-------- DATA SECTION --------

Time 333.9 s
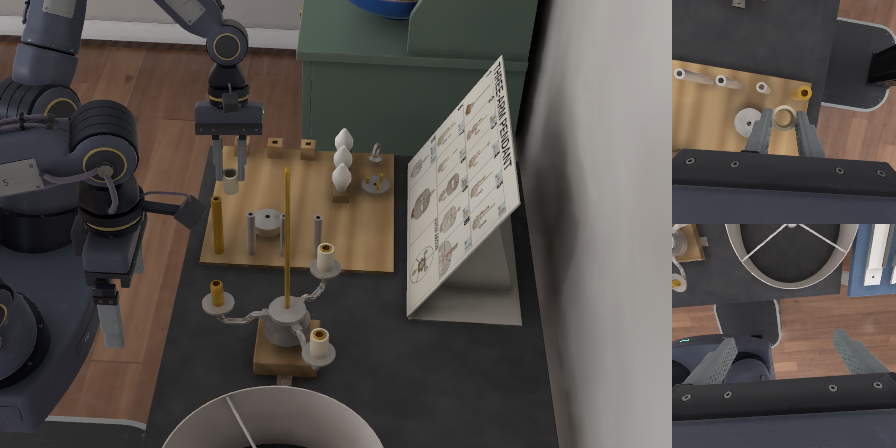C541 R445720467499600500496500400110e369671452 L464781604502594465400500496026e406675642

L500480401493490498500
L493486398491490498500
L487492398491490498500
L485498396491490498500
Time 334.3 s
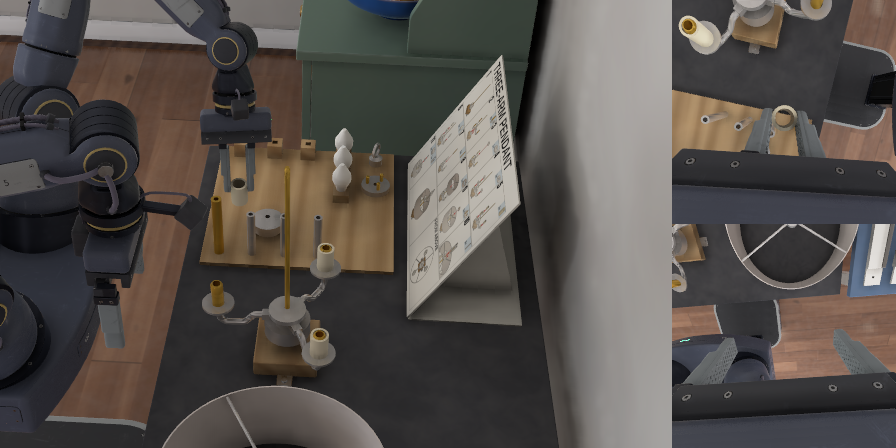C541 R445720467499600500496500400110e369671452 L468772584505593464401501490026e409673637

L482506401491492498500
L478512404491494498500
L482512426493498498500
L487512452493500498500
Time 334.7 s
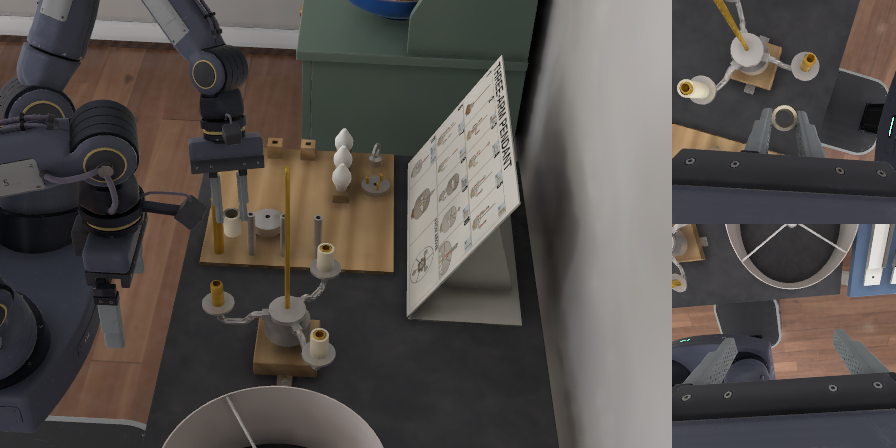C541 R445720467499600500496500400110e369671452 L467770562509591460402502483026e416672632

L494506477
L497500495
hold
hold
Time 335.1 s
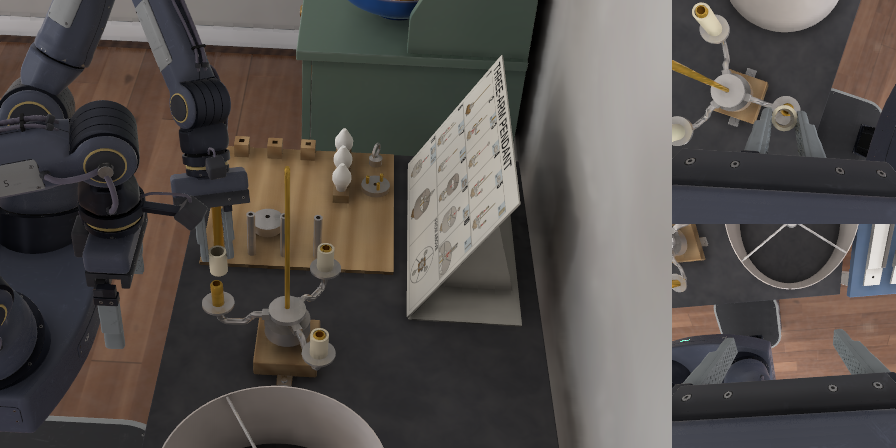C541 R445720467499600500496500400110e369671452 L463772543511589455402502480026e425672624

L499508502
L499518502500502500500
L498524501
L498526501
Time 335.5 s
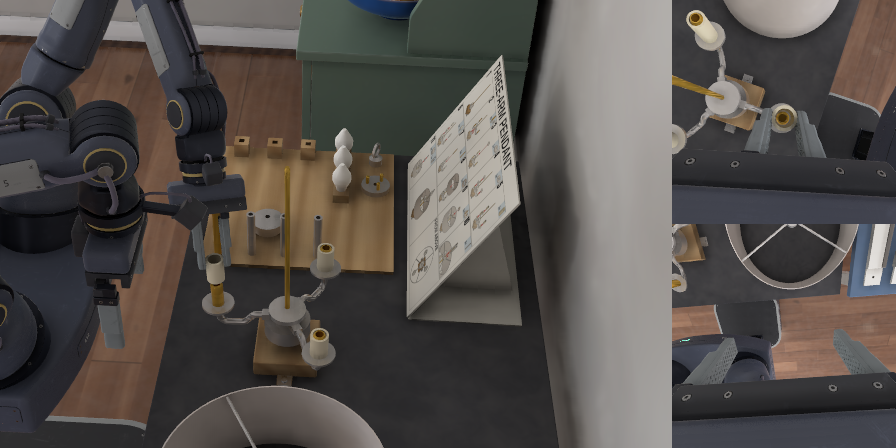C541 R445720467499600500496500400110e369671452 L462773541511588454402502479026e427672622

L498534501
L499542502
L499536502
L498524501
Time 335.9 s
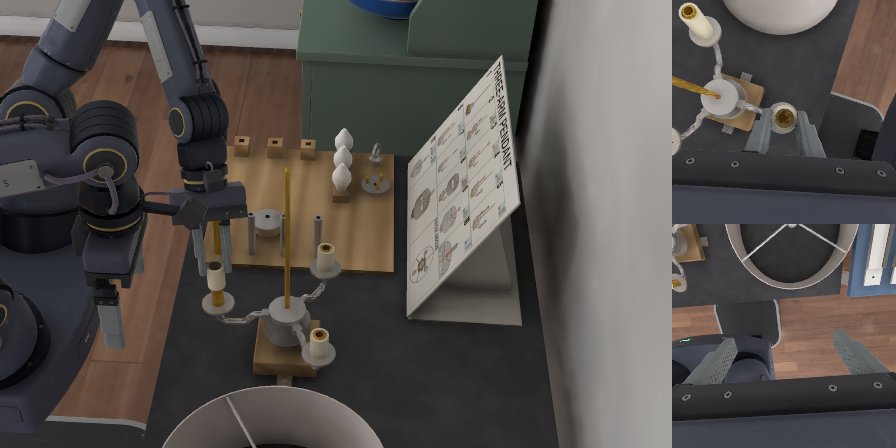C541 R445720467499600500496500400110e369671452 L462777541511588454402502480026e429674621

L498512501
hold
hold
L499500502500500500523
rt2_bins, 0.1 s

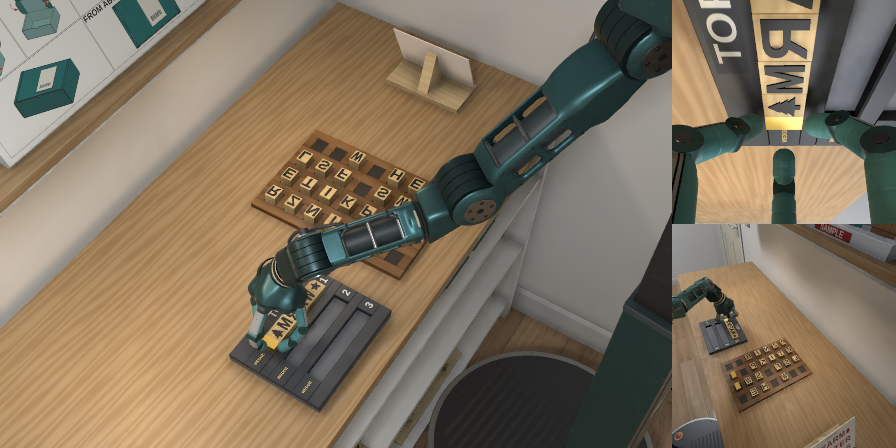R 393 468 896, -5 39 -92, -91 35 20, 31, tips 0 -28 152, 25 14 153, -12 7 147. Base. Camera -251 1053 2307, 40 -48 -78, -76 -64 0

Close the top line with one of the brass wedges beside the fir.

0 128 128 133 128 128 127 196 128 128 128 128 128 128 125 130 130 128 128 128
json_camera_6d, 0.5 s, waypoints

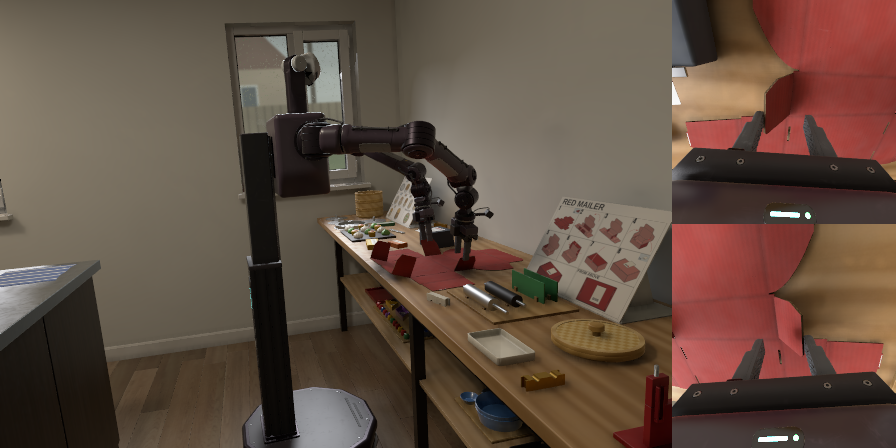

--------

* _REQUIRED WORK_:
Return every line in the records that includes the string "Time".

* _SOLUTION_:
Time 333.9 s
Time 334.3 s
Time 334.7 s
Time 335.1 s
Time 335.5 s
Time 335.9 s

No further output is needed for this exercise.